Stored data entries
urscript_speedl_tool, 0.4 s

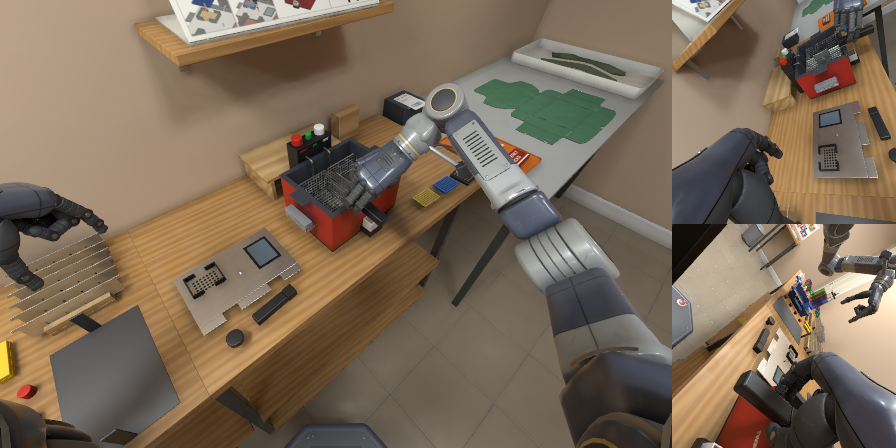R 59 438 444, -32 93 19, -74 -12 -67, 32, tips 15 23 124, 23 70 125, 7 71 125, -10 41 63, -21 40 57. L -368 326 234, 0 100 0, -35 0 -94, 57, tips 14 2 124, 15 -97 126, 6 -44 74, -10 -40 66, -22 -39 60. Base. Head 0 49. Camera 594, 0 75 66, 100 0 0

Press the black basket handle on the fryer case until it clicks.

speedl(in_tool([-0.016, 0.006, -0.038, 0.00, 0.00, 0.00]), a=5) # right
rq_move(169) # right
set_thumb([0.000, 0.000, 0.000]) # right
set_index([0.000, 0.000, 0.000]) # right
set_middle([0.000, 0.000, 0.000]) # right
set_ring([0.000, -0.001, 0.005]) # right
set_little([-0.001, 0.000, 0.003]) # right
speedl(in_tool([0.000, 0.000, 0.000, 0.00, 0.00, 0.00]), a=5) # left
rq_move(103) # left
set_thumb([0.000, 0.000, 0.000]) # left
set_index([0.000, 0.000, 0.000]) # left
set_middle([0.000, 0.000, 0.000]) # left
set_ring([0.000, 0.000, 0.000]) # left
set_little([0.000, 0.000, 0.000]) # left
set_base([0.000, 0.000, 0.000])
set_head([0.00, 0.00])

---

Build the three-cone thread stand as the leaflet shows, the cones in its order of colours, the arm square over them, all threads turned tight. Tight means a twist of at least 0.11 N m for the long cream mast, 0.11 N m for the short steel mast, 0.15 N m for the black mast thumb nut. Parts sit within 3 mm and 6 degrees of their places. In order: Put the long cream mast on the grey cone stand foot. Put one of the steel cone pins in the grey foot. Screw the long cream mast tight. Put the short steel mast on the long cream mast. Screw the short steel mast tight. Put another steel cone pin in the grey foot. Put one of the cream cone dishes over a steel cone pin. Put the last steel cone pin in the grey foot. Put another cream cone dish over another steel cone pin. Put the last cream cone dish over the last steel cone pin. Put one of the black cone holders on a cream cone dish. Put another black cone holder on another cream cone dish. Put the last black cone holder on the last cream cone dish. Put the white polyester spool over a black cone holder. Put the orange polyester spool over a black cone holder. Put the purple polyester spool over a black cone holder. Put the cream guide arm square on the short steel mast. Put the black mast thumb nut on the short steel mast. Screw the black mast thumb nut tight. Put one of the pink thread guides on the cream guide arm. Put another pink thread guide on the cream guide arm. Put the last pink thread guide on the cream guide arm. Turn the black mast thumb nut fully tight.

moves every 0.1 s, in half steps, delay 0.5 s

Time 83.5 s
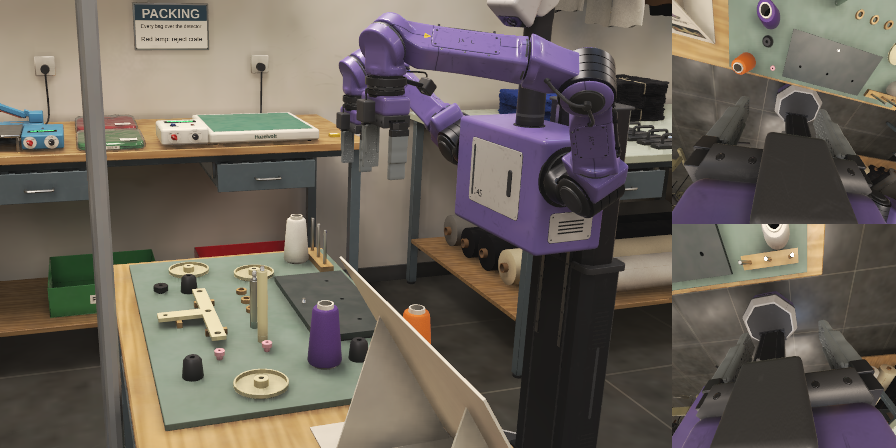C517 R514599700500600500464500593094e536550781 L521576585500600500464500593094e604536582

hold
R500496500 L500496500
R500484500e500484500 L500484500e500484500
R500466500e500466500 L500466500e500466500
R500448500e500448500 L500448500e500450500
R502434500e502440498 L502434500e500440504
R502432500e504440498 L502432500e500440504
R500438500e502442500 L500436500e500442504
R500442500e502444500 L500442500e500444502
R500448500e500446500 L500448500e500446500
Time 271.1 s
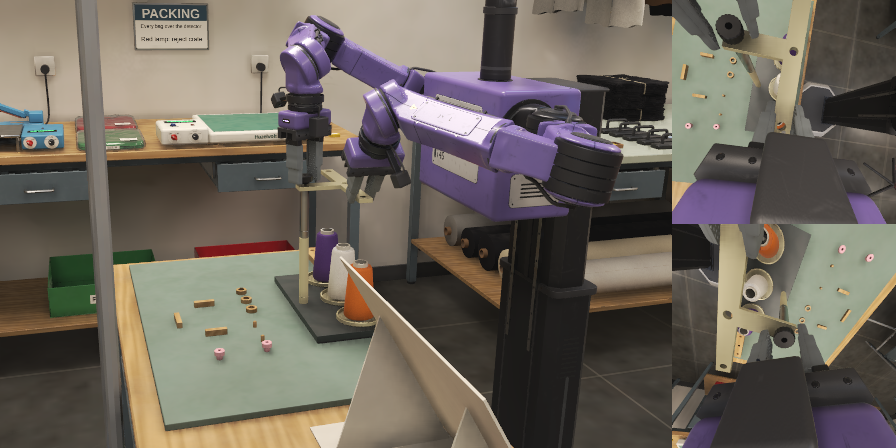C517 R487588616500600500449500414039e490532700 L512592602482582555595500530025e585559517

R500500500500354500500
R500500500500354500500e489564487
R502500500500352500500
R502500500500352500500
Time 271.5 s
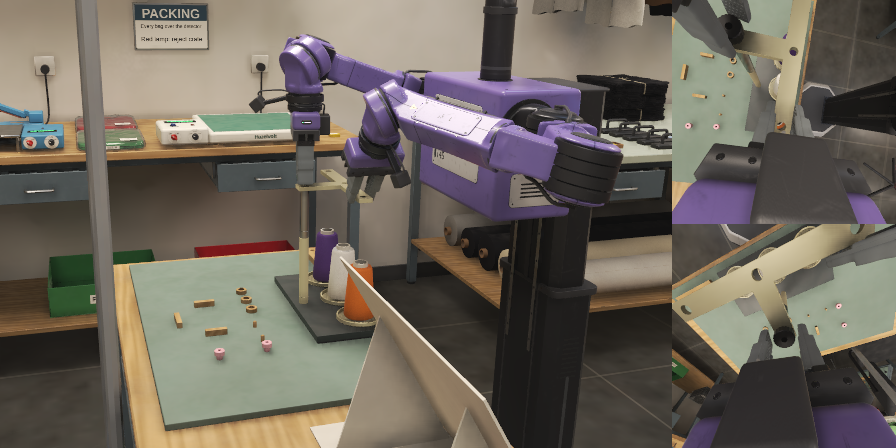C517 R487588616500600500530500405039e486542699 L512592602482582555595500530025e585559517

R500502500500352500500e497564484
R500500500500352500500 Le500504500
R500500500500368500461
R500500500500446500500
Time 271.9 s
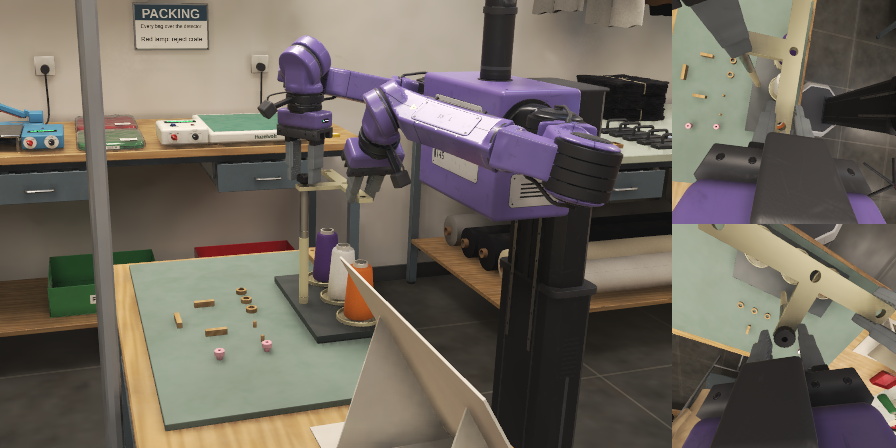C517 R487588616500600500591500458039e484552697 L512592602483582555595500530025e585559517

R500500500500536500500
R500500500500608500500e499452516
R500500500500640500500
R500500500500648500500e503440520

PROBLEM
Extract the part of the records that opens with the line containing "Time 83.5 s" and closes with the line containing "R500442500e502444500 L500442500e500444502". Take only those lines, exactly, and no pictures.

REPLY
Time 83.5 s
C517 R514599700500600500464500593094e536550781 L521576585500600500464500593094e604536582

hold
R500496500 L500496500
R500484500e500484500 L500484500e500484500
R500466500e500466500 L500466500e500466500
R500448500e500448500 L500448500e500450500
R502434500e502440498 L502434500e500440504
R502432500e504440498 L502432500e500440504
R500438500e502442500 L500436500e500442504
R500442500e502444500 L500442500e500444502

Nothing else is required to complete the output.